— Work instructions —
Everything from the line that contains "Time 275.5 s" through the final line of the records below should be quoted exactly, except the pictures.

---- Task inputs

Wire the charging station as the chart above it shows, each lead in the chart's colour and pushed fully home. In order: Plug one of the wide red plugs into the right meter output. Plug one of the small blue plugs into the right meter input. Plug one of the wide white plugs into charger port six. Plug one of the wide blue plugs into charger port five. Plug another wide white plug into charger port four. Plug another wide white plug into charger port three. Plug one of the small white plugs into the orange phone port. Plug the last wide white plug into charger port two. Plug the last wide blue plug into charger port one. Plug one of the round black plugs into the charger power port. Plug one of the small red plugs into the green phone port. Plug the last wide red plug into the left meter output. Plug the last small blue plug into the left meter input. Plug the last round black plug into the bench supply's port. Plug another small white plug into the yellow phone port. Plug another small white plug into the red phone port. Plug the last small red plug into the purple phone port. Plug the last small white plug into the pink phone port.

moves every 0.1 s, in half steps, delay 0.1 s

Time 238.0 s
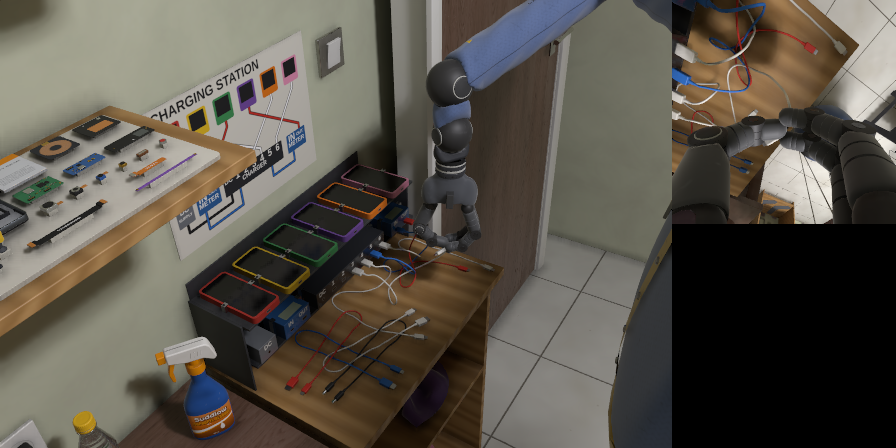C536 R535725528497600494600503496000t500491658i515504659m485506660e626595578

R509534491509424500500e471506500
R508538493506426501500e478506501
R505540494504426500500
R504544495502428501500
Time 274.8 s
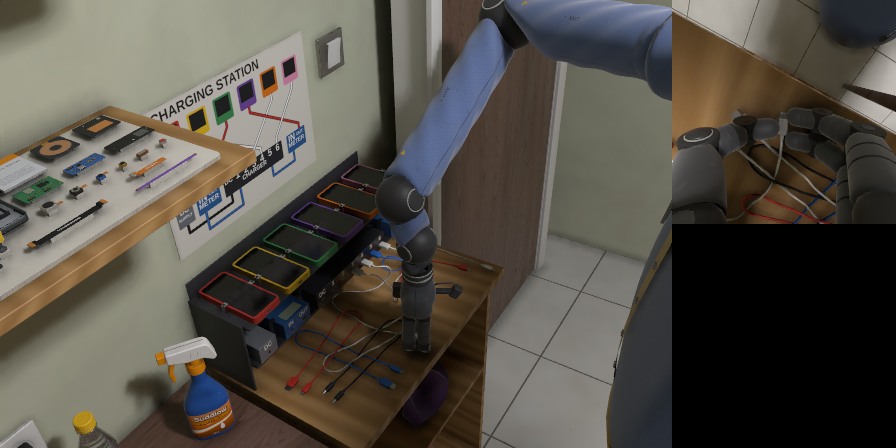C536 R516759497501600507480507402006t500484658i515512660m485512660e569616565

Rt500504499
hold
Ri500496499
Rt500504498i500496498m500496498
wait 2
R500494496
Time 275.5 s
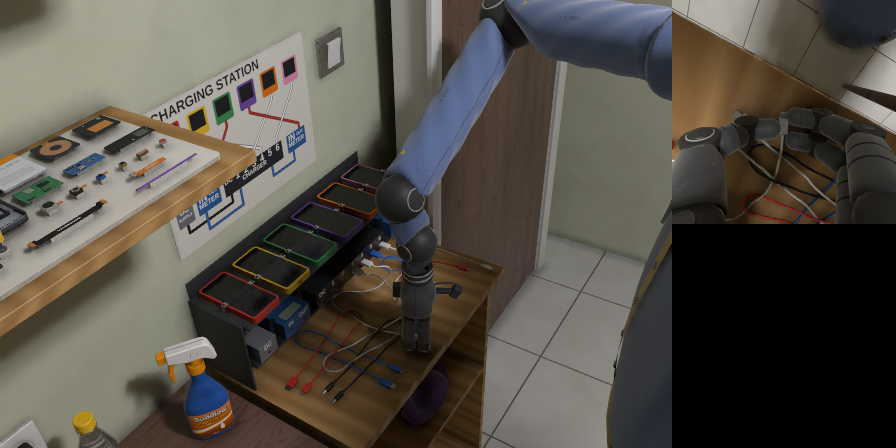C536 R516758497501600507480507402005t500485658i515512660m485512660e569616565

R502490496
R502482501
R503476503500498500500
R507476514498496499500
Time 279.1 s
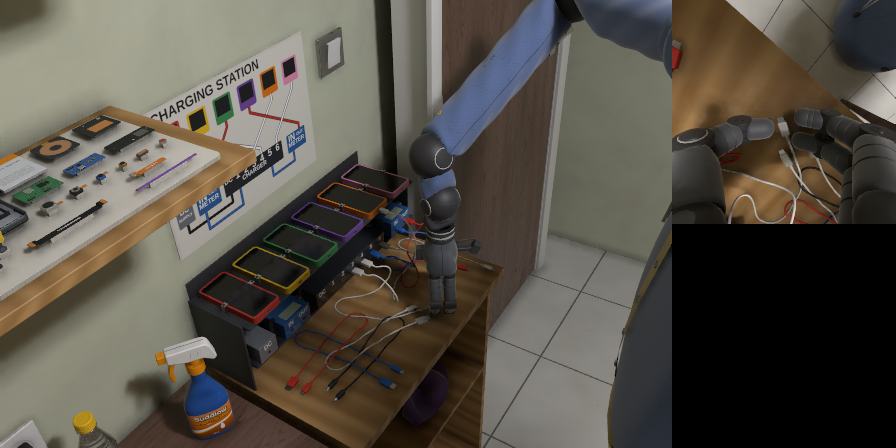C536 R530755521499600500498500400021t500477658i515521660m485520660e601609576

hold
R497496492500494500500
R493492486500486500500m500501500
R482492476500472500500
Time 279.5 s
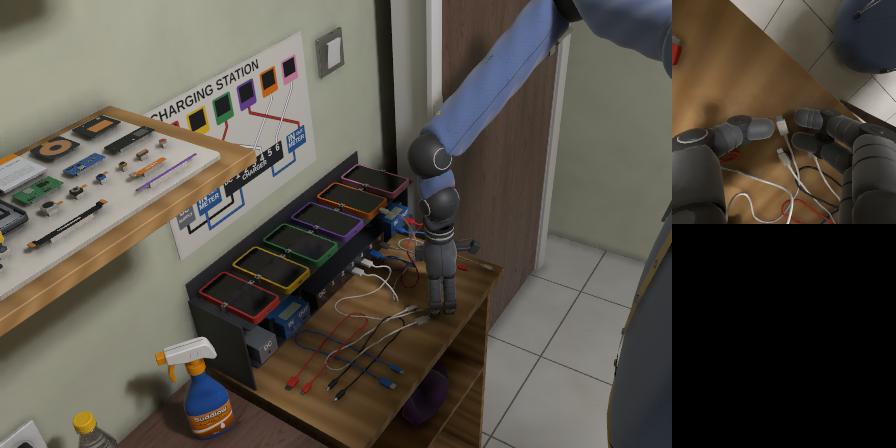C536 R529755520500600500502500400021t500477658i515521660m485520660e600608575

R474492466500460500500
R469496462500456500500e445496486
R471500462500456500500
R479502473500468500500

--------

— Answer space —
Time 275.5 s
C536 R516758497501600507480507402005t500485658i515512660m485512660e569616565

R502490496
R502482501
R503476503500498500500
R507476514498496499500
Time 279.1 s
C536 R530755521499600500498500400021t500477658i515521660m485520660e601609576

hold
R497496492500494500500
R493492486500486500500m500501500
R482492476500472500500
Time 279.5 s
C536 R529755520500600500502500400021t500477658i515521660m485520660e600608575

R474492466500460500500
R469496462500456500500e445496486
R471500462500456500500
R479502473500468500500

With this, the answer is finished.